Some of the answers to your questions were already in my e-mail:

- - version: git tip from 2011-03-01, commit
f02393585adca32778a176cfdf57e3bdef7b9496 according to git log
- - postfix passes mail to dspam daemon over lmtp
- - dspam is setup for for a single shared group, of which I am currently
the only user/trainer
- - I train very accurately, and as I am currently the only user, I see
all messages that are retrained. Training is done only with the
dovecot-antispam plugin for correcting FP/FN, no corpus or inoculation
is being used.
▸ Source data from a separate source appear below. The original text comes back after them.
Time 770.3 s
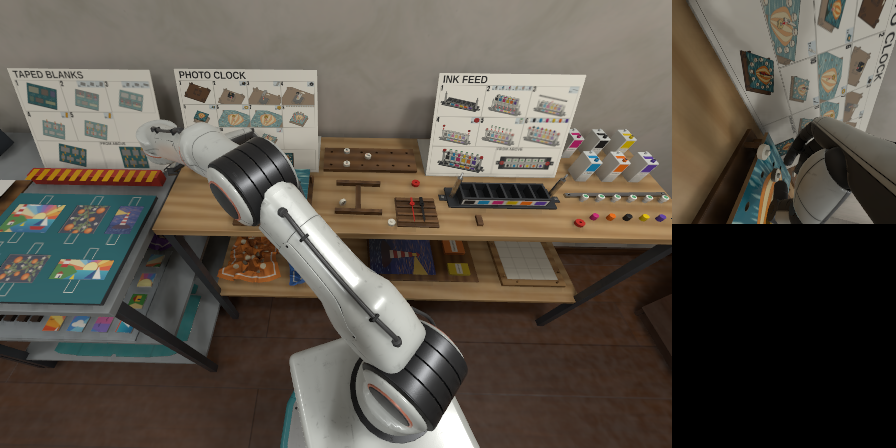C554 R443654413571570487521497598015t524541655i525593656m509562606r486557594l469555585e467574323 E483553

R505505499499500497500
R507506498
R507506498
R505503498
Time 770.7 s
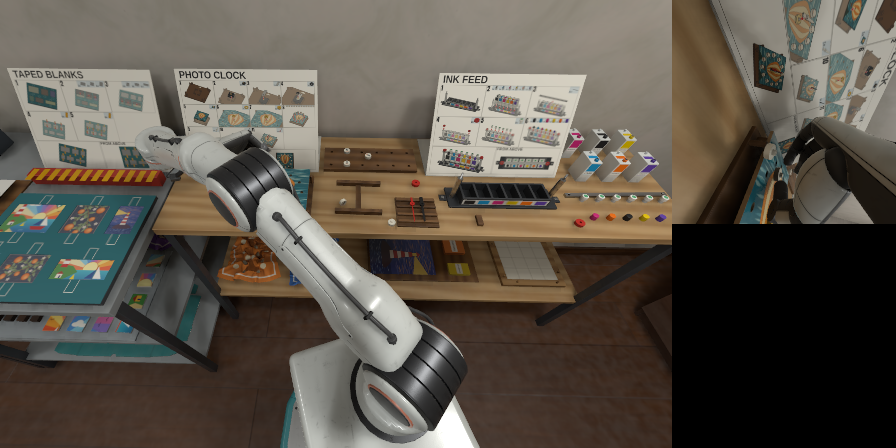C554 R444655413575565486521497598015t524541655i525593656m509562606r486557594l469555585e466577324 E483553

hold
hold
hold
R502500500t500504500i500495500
Statistics for the shared group:

global:
                TP True Positives:                    39
                TN True Negatives:                  5062
                FP False Positives:                    1
                FN False Negatives:                   33
                SC Spam Corpusfed:                     0
                NC Nonspam Corpusfed:                  0
                TL Training Left:                      0
                SHR Spam Hit Rate                 54.17%
                HSR Ham Strike Rate:               0.02%
                PPV Positive predictive value:    97.50%
                OCA Overall Accuracy:             99.34%

I think my training policy is OK. I don't have a long list of
IgnoreHeaders, but that does not matter to my question at all.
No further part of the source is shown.